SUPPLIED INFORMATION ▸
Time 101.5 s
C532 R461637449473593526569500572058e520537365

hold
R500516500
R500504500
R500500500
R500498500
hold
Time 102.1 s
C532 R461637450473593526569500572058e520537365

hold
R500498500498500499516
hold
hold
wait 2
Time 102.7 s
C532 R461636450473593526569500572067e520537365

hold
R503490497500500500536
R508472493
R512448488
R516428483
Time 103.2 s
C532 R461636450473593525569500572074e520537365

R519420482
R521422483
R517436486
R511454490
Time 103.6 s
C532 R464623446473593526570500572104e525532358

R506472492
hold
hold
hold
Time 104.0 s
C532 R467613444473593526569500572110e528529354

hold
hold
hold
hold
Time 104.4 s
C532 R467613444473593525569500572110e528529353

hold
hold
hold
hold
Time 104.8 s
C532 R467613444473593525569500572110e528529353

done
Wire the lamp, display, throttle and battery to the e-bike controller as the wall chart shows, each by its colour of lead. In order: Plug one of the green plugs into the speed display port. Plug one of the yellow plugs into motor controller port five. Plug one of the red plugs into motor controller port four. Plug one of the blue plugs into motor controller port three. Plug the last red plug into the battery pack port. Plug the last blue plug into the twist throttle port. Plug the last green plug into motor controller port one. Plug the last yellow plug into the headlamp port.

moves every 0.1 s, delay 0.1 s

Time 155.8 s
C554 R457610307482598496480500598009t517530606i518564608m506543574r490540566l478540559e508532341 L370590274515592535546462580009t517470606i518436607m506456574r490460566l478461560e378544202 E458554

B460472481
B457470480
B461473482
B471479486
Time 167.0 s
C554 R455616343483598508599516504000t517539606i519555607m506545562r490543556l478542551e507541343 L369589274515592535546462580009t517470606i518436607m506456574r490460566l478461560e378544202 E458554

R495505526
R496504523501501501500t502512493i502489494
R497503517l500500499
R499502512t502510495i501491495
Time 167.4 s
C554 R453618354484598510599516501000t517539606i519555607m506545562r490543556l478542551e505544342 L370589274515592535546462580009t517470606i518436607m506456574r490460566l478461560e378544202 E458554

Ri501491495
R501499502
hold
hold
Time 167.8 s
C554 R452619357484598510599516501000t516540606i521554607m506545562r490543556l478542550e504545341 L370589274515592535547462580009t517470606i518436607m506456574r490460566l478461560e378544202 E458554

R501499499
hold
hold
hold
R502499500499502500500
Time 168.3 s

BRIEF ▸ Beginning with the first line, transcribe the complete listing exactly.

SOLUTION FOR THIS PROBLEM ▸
Time 101.5 s
C532 R461637449473593526569500572058e520537365

hold
R500516500
R500504500
R500500500
R500498500
hold
Time 102.1 s
C532 R461637450473593526569500572058e520537365

hold
R500498500498500499516
hold
hold
wait 2
Time 102.7 s
C532 R461636450473593526569500572067e520537365

hold
R503490497500500500536
R508472493
R512448488
R516428483
Time 103.2 s
C532 R461636450473593525569500572074e520537365

R519420482
R521422483
R517436486
R511454490
Time 103.6 s
C532 R464623446473593526570500572104e525532358

R506472492
hold
hold
hold
Time 104.0 s
C532 R467613444473593526569500572110e528529354

hold
hold
hold
hold
Time 104.4 s
C532 R467613444473593525569500572110e528529353

hold
hold
hold
hold
Time 104.8 s
C532 R467613444473593525569500572110e528529353

done
Wire the lamp, display, throttle and battery to the e-bike controller as the wall chart shows, each by its colour of lead. In order: Plug one of the green plugs into the speed display port. Plug one of the yellow plugs into motor controller port five. Plug one of the red plugs into motor controller port four. Plug one of the blue plugs into motor controller port three. Plug the last red plug into the battery pack port. Plug the last blue plug into the twist throttle port. Plug the last green plug into motor controller port one. Plug the last yellow plug into the headlamp port.

moves every 0.1 s, delay 0.1 s

Time 155.8 s
C554 R457610307482598496480500598009t517530606i518564608m506543574r490540566l478540559e508532341 L370590274515592535546462580009t517470606i518436607m506456574r490460566l478461560e378544202 E458554

B460472481
B457470480
B461473482
B471479486
Time 167.0 s
C554 R455616343483598508599516504000t517539606i519555607m506545562r490543556l478542551e507541343 L369589274515592535546462580009t517470606i518436607m506456574r490460566l478461560e378544202 E458554

R495505526
R496504523501501501500t502512493i502489494
R497503517l500500499
R499502512t502510495i501491495
Time 167.4 s
C554 R453618354484598510599516501000t517539606i519555607m506545562r490543556l478542551e505544342 L370589274515592535546462580009t517470606i518436607m506456574r490460566l478461560e378544202 E458554

Ri501491495
R501499502
hold
hold
Time 167.8 s
C554 R452619357484598510599516501000t516540606i521554607m506545562r490543556l478542550e504545341 L370589274515592535547462580009t517470606i518436607m506456574r490460566l478461560e378544202 E458554

R501499499
hold
hold
hold
R502499500499502500500
Time 168.3 s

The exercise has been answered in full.